页岩储层三重孔隙模型及吸附介质有效应力准则研究
发布时间:2018-07-17 01:57
【摘要】:近年来,随着常规能源的日益枯竭和碳排放的增加,页岩气等非常规能源的开发成为世界能源研究的焦点之一。目前对于储层变形与气体运移机制的研究尚不成熟,这极大地限制了页岩气开采技术的发展。本文基于多孔弹性力学和渗流力学等理论,建立了页岩三重孔隙结构下包含页岩变形、干酪根基质分子解吸与扩散、无机质系统粘性流、以及裂隙系统粘性流的多物理场耦合模型。此外,建立了多孔吸附介质的有效应力准则。主要取得以下研究成果。(1)提出多孔含裂隙页岩储层的三重孔隙力学模型。根据气体在页岩中的运移及吸附储存特征,建立了页岩储层的三重孔隙度数学模型以及各自系统的扩散和渗透率数学模型,并建立了三重孔隙结构下有效应力及吸附膨胀引起的变形控制方程、干酪根基质系统的气体扩散控制方程、无机质系统以及裂隙系统的流动控制方程。
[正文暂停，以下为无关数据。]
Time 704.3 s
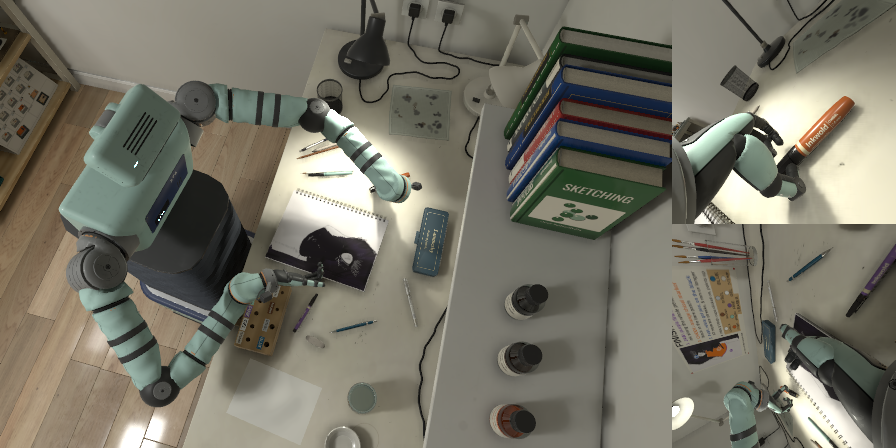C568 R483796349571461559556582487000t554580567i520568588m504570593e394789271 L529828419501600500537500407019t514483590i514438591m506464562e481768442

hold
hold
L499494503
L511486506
控制方程中包含了页岩变形、气体渗流、气体吸附等多物理场耦合作用。(2)揭示了由于三重介质导流能力的差异而引起的压力场演化不同步现象:裂隙快于无机质,并快于干酪根。研究结果表明产气过程中气体的交换类型属于干酪根-无机质-裂隙的“串联”流动模式:气体由浓度高(压力较大)的有机孔向无机质系统扩散,再由无机质系统向裂隙系统(压力较小)流动;但当干酪根基质的扩散系数相对较大时,其压力演化几乎与无机质同步,且均慢于裂隙系统的压力演化,此时气体的交换类型服从“并联”模式:裂隙系统中的气体同时来源于干酪根和无机质系统。(3)通过与现场水平井产气率的匹配,验证了该模型的数值模拟结果。敏感性分析结果表明,裂隙渗透率对初始产气率的影响至关重要,而干酪根基质的TOC含量和扩散系数是保证页岩气持续高效开采的重要参数。(4)通过引入吸附膨胀模量的概念,建立了考虑吸附膨胀效应下多孔吸附介质的有效应力准则,将多孔吸附介质的非线性变形问题简化成无孔非吸附介质的线弹性变形问题,并通过煤体的无约束实验和单轴应变实验证明了有效应力系数的统一性。(5)吸附膨胀模量是衡量多孔吸附介质吸附变形难易程度的指标。吸附膨胀模量越小,相同孔压情况下的吸附膨胀越明显。实验证明低孔压条件下(7 MPa),煤体对甲烷或二氧化碳的吸附膨胀模量比固体颗粒体积模量小一个数量级,这侧面反映了低孔压储层产气过程中的吸附效应对变形或渗透率的影响占主导地位。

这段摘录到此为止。